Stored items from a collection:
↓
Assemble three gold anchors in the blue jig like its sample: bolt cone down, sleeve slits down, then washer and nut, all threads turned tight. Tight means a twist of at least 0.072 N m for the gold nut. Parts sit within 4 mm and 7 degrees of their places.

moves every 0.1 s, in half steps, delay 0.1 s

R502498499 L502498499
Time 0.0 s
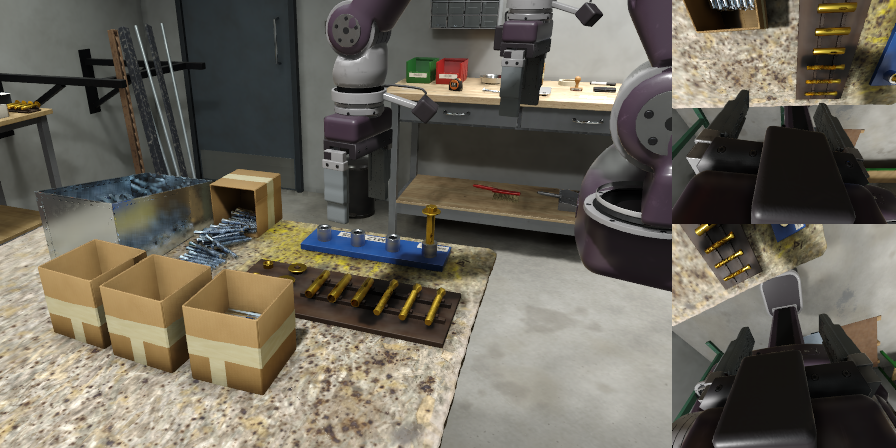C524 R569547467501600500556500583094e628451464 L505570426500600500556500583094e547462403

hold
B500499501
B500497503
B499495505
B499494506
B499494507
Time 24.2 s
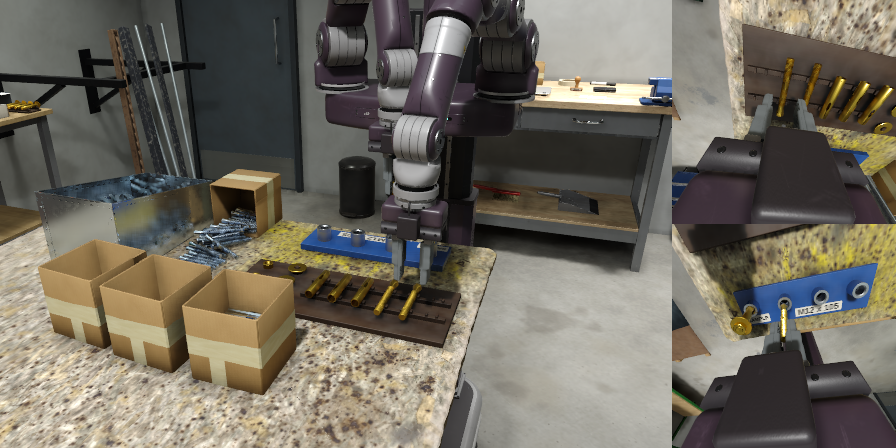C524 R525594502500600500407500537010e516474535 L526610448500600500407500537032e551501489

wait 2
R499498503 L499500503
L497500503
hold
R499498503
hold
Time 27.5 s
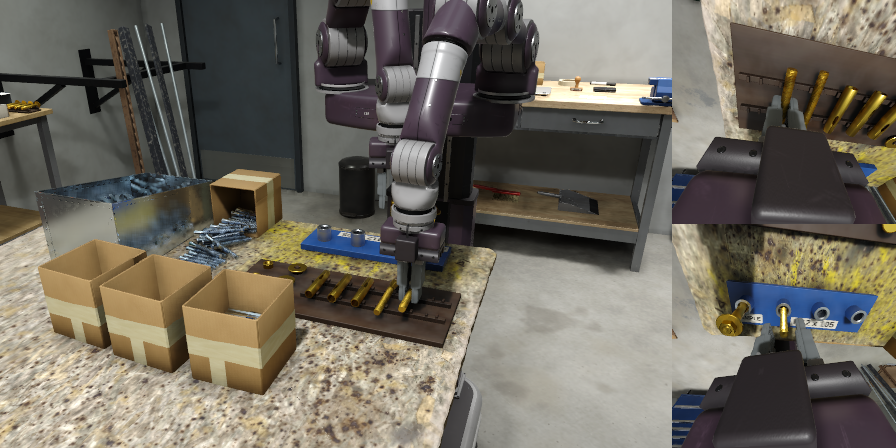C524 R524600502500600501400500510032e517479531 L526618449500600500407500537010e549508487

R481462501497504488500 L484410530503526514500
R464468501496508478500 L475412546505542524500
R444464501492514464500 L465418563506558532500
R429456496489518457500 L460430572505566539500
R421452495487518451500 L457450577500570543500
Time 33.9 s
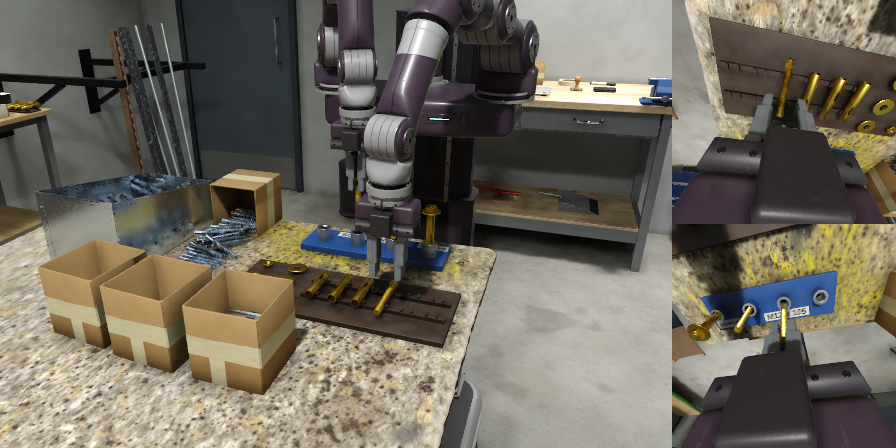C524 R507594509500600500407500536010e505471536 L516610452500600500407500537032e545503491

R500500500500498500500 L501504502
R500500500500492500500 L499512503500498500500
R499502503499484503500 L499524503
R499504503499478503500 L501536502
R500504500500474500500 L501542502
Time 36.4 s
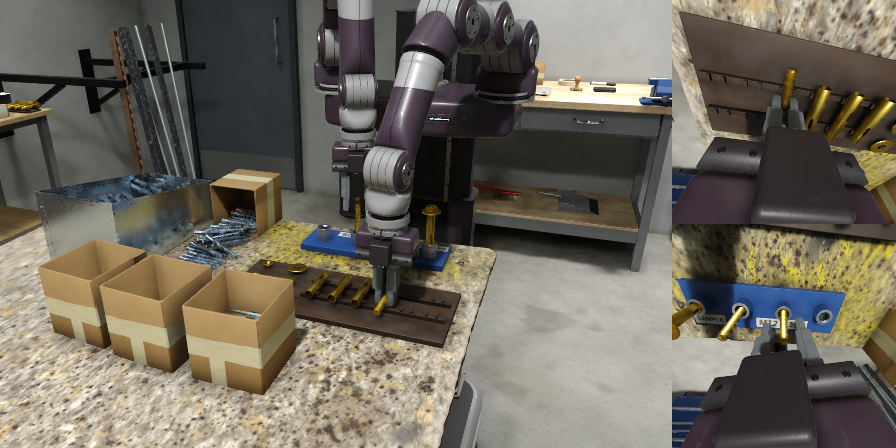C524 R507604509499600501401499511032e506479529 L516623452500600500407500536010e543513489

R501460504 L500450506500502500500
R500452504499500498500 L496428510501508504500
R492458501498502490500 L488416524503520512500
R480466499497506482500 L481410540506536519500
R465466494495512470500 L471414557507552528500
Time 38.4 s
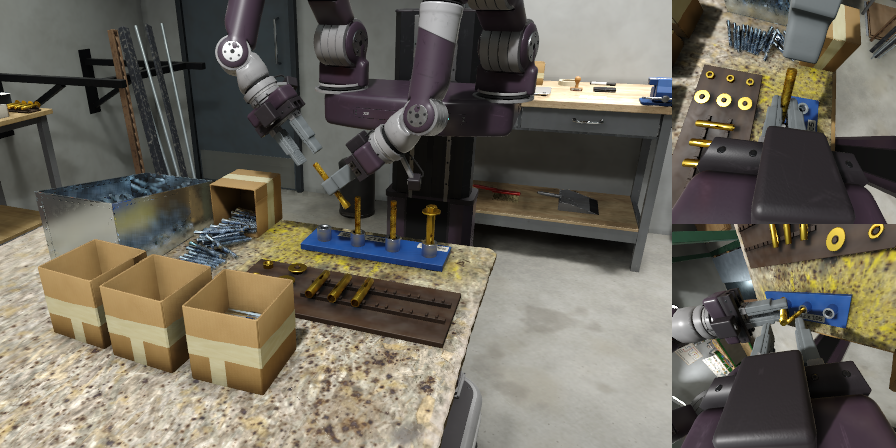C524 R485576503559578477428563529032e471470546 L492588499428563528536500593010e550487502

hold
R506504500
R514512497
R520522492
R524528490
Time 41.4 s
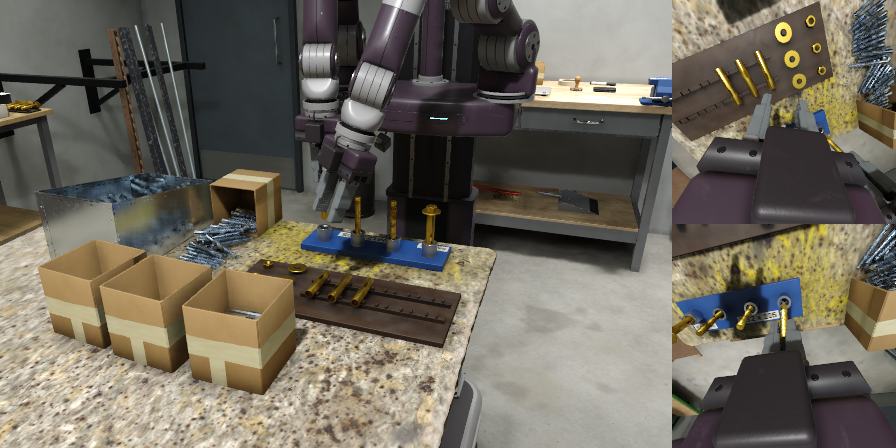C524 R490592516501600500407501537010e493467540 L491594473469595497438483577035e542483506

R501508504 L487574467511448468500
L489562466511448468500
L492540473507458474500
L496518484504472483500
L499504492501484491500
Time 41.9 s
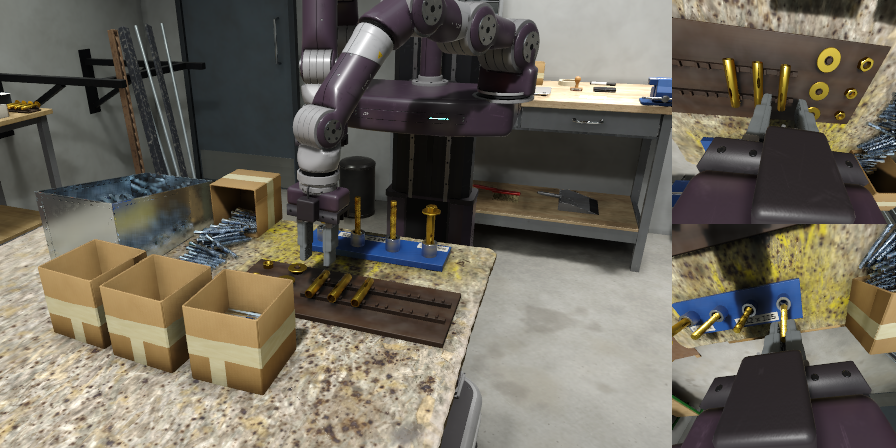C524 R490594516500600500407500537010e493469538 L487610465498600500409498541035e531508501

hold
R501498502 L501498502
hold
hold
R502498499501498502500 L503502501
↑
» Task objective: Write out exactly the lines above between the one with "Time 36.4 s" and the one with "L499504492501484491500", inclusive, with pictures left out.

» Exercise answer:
Time 36.4 s
C524 R507604509499600501401499511032e506479529 L516623452500600500407500536010e543513489

R501460504 L500450506500502500500
R500452504499500498500 L496428510501508504500
R492458501498502490500 L488416524503520512500
R480466499497506482500 L481410540506536519500
R465466494495512470500 L471414557507552528500
Time 38.4 s
C524 R485576503559578477428563529032e471470546 L492588499428563528536500593010e550487502

hold
R506504500
R514512497
R520522492
R524528490
Time 41.4 s
C524 R490592516501600500407501537010e493467540 L491594473469595497438483577035e542483506

R501508504 L487574467511448468500
L489562466511448468500
L492540473507458474500
L496518484504472483500
L499504492501484491500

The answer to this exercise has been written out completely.